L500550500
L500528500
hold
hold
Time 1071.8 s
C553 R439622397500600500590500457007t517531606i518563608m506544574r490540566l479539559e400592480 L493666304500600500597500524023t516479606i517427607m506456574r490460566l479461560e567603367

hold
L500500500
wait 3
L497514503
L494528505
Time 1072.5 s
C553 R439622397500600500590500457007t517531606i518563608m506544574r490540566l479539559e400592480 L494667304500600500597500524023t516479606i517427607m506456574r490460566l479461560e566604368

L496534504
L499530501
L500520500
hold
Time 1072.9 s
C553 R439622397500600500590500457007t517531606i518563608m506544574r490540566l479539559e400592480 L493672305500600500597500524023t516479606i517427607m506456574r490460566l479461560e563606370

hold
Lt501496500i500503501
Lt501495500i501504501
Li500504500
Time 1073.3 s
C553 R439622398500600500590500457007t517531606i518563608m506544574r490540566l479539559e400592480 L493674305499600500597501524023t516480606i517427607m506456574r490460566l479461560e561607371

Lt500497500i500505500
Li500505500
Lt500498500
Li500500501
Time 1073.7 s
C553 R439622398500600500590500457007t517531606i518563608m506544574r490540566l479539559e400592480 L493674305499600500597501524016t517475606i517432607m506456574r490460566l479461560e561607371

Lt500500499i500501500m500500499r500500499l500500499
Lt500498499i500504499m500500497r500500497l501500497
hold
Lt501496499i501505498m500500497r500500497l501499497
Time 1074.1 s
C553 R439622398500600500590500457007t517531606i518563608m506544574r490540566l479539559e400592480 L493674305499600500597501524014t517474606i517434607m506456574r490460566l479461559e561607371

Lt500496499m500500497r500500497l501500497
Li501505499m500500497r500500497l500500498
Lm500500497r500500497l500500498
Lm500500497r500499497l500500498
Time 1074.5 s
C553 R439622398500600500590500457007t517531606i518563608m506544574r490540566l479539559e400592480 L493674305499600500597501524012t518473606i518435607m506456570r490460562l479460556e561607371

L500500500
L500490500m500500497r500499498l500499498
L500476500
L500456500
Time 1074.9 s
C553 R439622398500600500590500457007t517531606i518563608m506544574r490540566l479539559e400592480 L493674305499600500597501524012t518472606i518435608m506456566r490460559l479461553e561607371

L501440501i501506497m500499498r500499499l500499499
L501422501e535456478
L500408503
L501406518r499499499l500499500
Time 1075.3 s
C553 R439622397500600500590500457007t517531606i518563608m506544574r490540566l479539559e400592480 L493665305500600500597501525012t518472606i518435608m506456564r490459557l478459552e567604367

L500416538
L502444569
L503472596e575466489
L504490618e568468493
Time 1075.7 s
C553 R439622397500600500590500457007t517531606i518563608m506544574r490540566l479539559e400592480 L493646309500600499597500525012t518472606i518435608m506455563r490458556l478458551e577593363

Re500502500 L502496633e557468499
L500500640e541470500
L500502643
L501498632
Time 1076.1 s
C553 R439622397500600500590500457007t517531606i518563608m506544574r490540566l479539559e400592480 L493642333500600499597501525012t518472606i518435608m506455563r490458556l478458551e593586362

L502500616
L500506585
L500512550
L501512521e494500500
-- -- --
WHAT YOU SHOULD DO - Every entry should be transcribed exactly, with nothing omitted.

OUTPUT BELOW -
L500550500
L500528500
hold
hold
Time 1071.8 s
C553 R439622397500600500590500457007t517531606i518563608m506544574r490540566l479539559e400592480 L493666304500600500597500524023t516479606i517427607m506456574r490460566l479461560e567603367

hold
L500500500
wait 3
L497514503
L494528505
Time 1072.5 s
C553 R439622397500600500590500457007t517531606i518563608m506544574r490540566l479539559e400592480 L494667304500600500597500524023t516479606i517427607m506456574r490460566l479461560e566604368

L496534504
L499530501
L500520500
hold
Time 1072.9 s
C553 R439622397500600500590500457007t517531606i518563608m506544574r490540566l479539559e400592480 L493672305500600500597500524023t516479606i517427607m506456574r490460566l479461560e563606370

hold
Lt501496500i500503501
Lt501495500i501504501
Li500504500
Time 1073.3 s
C553 R439622398500600500590500457007t517531606i518563608m506544574r490540566l479539559e400592480 L493674305499600500597501524023t516480606i517427607m506456574r490460566l479461560e561607371

Lt500497500i500505500
Li500505500
Lt500498500
Li500500501
Time 1073.7 s
C553 R439622398500600500590500457007t517531606i518563608m506544574r490540566l479539559e400592480 L493674305499600500597501524016t517475606i517432607m506456574r490460566l479461560e561607371

Lt500500499i500501500m500500499r500500499l500500499
Lt500498499i500504499m500500497r500500497l501500497
hold
Lt501496499i501505498m500500497r500500497l501499497
Time 1074.1 s
C553 R439622398500600500590500457007t517531606i518563608m506544574r490540566l479539559e400592480 L493674305499600500597501524014t517474606i517434607m506456574r490460566l479461559e561607371

Lt500496499m500500497r500500497l501500497
Li501505499m500500497r500500497l500500498
Lm500500497r500500497l500500498
Lm500500497r500499497l500500498
Time 1074.5 s
C553 R439622398500600500590500457007t517531606i518563608m506544574r490540566l479539559e400592480 L493674305499600500597501524012t518473606i518435607m506456570r490460562l479460556e561607371

L500500500
L500490500m500500497r500499498l500499498
L500476500
L500456500
Time 1074.9 s
C553 R439622398500600500590500457007t517531606i518563608m506544574r490540566l479539559e400592480 L493674305499600500597501524012t518472606i518435608m506456566r490460559l479461553e561607371

L501440501i501506497m500499498r500499499l500499499
L501422501e535456478
L500408503
L501406518r499499499l500499500
Time 1075.3 s
C553 R439622397500600500590500457007t517531606i518563608m506544574r490540566l479539559e400592480 L493665305500600500597501525012t518472606i518435608m506456564r490459557l478459552e567604367

L500416538
L502444569
L503472596e575466489
L504490618e568468493
Time 1075.7 s
C553 R439622397500600500590500457007t517531606i518563608m506544574r490540566l479539559e400592480 L493646309500600499597500525012t518472606i518435608m506455563r490458556l478458551e577593363

Re500502500 L502496633e557468499
L500500640e541470500
L500502643
L501498632
Time 1076.1 s
C553 R439622397500600500590500457007t517531606i518563608m506544574r490540566l479539559e400592480 L493642333500600499597501525012t518472606i518435608m506455563r490458556l478458551e593586362

L502500616
L500506585
L500512550
L501512521e494500500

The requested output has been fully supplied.